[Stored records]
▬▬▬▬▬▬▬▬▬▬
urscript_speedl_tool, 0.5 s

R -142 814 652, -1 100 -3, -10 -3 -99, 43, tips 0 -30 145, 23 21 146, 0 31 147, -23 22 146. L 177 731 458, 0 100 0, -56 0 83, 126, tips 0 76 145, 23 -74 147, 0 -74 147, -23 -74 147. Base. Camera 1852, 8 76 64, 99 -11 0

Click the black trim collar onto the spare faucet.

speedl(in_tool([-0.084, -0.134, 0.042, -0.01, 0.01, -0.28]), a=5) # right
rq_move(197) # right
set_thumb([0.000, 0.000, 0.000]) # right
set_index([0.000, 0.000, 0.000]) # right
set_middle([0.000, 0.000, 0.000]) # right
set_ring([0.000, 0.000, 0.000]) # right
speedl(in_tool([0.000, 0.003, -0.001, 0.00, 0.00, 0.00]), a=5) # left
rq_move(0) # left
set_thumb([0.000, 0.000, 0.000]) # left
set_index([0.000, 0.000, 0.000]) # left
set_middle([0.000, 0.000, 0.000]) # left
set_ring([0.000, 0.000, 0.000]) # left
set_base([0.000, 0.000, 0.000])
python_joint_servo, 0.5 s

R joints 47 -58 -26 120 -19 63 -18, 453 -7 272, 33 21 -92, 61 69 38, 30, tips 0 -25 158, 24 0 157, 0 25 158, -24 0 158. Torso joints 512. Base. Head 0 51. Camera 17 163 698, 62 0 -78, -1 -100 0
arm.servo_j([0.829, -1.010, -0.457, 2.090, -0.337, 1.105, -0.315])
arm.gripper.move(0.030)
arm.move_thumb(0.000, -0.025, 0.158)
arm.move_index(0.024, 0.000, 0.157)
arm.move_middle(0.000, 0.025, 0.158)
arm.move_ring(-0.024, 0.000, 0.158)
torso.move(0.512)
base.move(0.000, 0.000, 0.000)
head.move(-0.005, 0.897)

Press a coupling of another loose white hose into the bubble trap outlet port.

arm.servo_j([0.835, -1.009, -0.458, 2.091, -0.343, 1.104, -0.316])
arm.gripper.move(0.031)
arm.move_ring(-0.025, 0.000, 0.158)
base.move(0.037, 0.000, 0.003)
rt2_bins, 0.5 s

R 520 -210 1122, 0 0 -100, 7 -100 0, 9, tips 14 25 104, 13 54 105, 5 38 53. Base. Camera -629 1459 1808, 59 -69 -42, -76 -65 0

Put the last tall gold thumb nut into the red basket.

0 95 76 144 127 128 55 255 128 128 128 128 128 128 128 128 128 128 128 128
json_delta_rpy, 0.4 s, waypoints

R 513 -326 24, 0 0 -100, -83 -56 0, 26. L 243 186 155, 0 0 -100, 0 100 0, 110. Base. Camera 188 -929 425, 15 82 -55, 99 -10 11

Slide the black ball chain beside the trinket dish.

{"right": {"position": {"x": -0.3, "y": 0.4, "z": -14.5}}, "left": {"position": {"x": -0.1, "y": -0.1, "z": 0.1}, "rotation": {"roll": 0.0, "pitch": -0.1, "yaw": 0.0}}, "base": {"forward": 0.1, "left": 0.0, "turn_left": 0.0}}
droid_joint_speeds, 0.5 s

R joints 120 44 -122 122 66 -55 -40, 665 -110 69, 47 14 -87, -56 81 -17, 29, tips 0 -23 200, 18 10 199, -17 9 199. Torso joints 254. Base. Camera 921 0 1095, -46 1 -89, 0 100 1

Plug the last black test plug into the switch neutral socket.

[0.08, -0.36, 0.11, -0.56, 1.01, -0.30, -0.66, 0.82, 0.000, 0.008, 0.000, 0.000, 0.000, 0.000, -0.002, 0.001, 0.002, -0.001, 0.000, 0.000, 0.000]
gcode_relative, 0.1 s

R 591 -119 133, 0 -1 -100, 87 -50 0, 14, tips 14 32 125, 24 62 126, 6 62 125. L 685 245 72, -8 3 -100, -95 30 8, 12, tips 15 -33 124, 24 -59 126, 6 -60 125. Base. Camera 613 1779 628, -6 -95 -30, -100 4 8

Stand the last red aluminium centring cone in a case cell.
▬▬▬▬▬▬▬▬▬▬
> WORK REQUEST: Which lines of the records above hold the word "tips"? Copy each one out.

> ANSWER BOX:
R -142 814 652, -1 100 -3, -10 -3 -99, 43, tips 0 -30 145, 23 21 146, 0 31 147, -23 22 146. L 177 731 458, 0 100 0, -56 0 83, 126, tips 0 76 145, 23 -74 147, 0 -74 147, -23 -74 147. Base. Camera 1852, 8 76 64, 99 -11 0
R joints 47 -58 -26 120 -19 63 -18, 453 -7 272, 33 21 -92, 61 69 38, 30, tips 0 -25 158, 24 0 157, 0 25 158, -24 0 158. Torso joints 512. Base. Head 0 51. Camera 17 163 698, 62 0 -78, -1 -100 0
R 520 -210 1122, 0 0 -100, 7 -100 0, 9, tips 14 25 104, 13 54 105, 5 38 53. Base. Camera -629 1459 1808, 59 -69 -42, -76 -65 0
R joints 120 44 -122 122 66 -55 -40, 665 -110 69, 47 14 -87, -56 81 -17, 29, tips 0 -23 200, 18 10 199, -17 9 199. Torso joints 254. Base. Camera 921 0 1095, -46 1 -89, 0 100 1
R 591 -119 133, 0 -1 -100, 87 -50 0, 14, tips 14 32 125, 24 62 126, 6 62 125. L 685 245 72, -8 3 -100, -95 30 8, 12, tips 15 -33 124, 24 -59 126, 6 -60 125. Base. Camera 613 1779 628, -6 -95 -30, -100 4 8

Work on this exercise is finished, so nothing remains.